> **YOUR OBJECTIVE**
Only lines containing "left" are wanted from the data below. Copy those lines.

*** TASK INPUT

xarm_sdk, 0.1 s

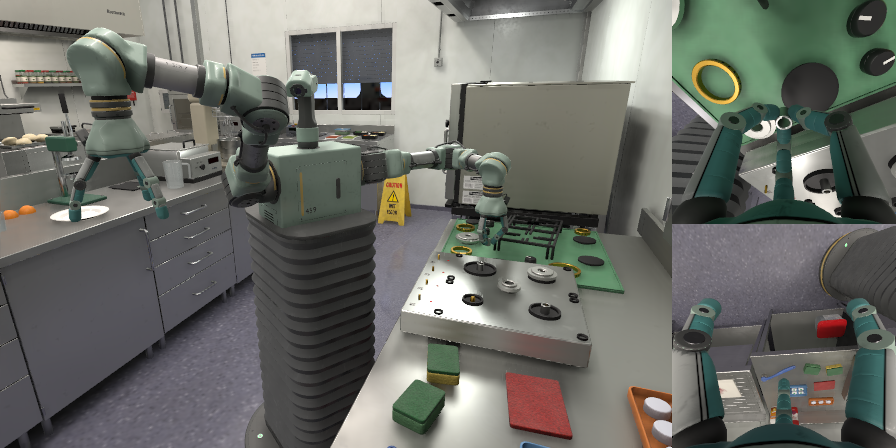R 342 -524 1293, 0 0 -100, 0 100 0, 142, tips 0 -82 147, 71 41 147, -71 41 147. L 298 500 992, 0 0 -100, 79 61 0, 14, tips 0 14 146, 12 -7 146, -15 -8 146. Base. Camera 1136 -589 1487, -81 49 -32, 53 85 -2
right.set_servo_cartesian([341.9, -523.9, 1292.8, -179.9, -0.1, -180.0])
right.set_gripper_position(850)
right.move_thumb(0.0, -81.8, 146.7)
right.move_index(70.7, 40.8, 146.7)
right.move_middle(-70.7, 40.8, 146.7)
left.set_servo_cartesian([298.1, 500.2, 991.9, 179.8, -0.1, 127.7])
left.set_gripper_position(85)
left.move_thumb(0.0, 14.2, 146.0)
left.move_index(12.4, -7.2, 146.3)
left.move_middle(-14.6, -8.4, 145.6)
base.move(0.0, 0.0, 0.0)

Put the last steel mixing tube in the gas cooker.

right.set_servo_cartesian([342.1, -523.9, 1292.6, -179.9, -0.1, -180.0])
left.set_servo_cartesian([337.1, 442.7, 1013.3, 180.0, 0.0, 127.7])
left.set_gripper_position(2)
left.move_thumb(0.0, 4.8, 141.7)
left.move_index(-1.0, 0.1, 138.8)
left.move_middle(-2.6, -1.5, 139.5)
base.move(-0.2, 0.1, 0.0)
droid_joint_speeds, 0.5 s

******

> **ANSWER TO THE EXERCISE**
left.set_servo_cartesian([298.1, 500.2, 991.9, 179.8, -0.1, 127.7])
left.set_gripper_position(85)
left.move_thumb(0.0, 14.2, 146.0)
left.move_index(12.4, -7.2, 146.3)
left.move_middle(-14.6, -8.4, 145.6)
left.set_servo_cartesian([337.1, 442.7, 1013.3, 180.0, 0.0, 127.7])
left.set_gripper_position(2)
left.move_thumb(0.0, 4.8, 141.7)
left.move_index(-1.0, 0.1, 138.8)
left.move_middle(-2.6, -1.5, 139.5)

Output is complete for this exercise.